Thursday, May 24, 2012

ECLIPSE!

Sunday 20 May 2012 brought the prospect of a solar eclipse practically to my backyard.  I've seen plenty of partial eclipses in my time; that's when the moon slides across the sun in the sky and blocks part of the solar disk.  While interesting, nothing apparently tops a total solar eclipse, when the moon completely obscures the sun, making a pearly corona visible and plunging lucky viewers into a false, temporary nighttime.  From all accounts it is probably the most awesome thing you can ever hope to see in the sky.

Halfway between a partial and a total eclipse is something called an annular eclipse.  That's when the moon crosses the solar disk but is a bit too far away to cover the sun completely.  What you end up seeing is a "ring of fire," a brilliant circle of sunlight in the sky.  This is the kind of eclipse that happened last Sunday.

Usually eclipses happen in the middle of the Pacific Ocean or Antarctica or the Kamchatka peninsula or some other gawd-awful corner of the world.  So I was completely psyched when I learned months ago that one will be visible from northern Arizona, a mere 200 miles from my home in Phoenix.  Even better, the event was going to happen at 6:30pm, as opposed to sunrise, which would give me plenty of time to get there and set up.

So, after helping out at Brambley Hedge Rabbit Rescue Sunday adoptions, I packed up my camera gear and headed north.  On the way to Flagstaff I drove by the site of the Gladiator wildfire, and could see huge columns of smoke rising in the distance.  The smoke turned the entire sky a dirty beige color, and it was surreal and claustrophobic to see such an angry, damaged sky from an out-of-control fire.

The drive was very pleasant if uneventful, and I haven't been up north of Flagstaff in a very long time.  I had forgotten how beautiful the landscape is up there.  All along Route 89 north I spotted people off the road in little clearing areas, setting up their cameras and their telescopes, getting ready for the event.  After 3 hours of driving I made my turn-off onto Route 64, with the Vermilion mountains a muted magenta color in the distance.  I was planning on going to the Grand Canyon to watch but I was too cheap to pay the $25 entrance fee, and chose instead a speck on the map called the Little Colorado River Gorge Overlook.  The name of the place is bigger than the place itself.  I had an hour before the high point of the eclipse, and I used that time to explore the Gorge Overlook, which was very much bigger and deeper than I had ever imagined, and it turned out to be a marvelous and very impressive thing to see.

The Gorge Overlook site turned out to be pretty popular with astronomy nerds like me, and there were at least 20 other people that had come there to do the same thing I was - observe the eclipse.  We all had a very good time laughing and talking, and everyone was as excited and thrilled as I was at the approaching sky show.

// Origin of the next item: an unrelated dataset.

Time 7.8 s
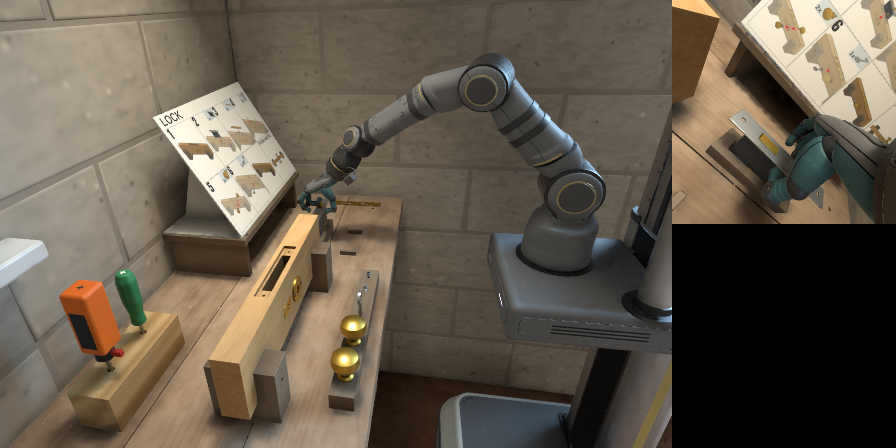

I set my camera up and sat down to wait for the event.  The minutes ticked by and I could see a bite taken out of the right side of the sun.  The bite slowly, inexorably got larger, and by the time the sun was one third covered, the brightness of the sun was noticeably diminished.  The moon slid further across the sun and my anticipation was building with each passing second.  I started furiously snapping pictures, getting more and more excited.  Finally, the moment I had been waiting for happened.  The moon crossed the limb of the sun and the annular phase had started.  A thin, brilliant ring of sunlight surrounded the moon, and the area was plunged into a strange kind of twilight, almost like the sun was being filtered behind some clouds, but there were no clouds in the cerulean blue northern Arizona sky.  This is a composite photo I made of some of my best eclipse shots:

Two minutes later, it was over.  The moon breached the opposite side of the sun and the ring of fire turned back into a thin crescent.  The eclipse was finished, but the memories it left with me I know will last the rest of my lifetime.  It was an awesome and awe-inspiring sight, and it left me absolutely exhilarated and feeling like I had just witnessed something extremely rare and special and magical, which I had.

Even better, it made me feel very excited about something I had never seen before. I was almost giddy with anticipation, and felt that there are still wonderful things to marvel at in the beautiful, complex, sometimes terrifying and always fascinating universe in which we live. It was good to know that I can still be impressed and humbled by nature, and I'm not quite so jaded that I can't be made to feel like a young child again.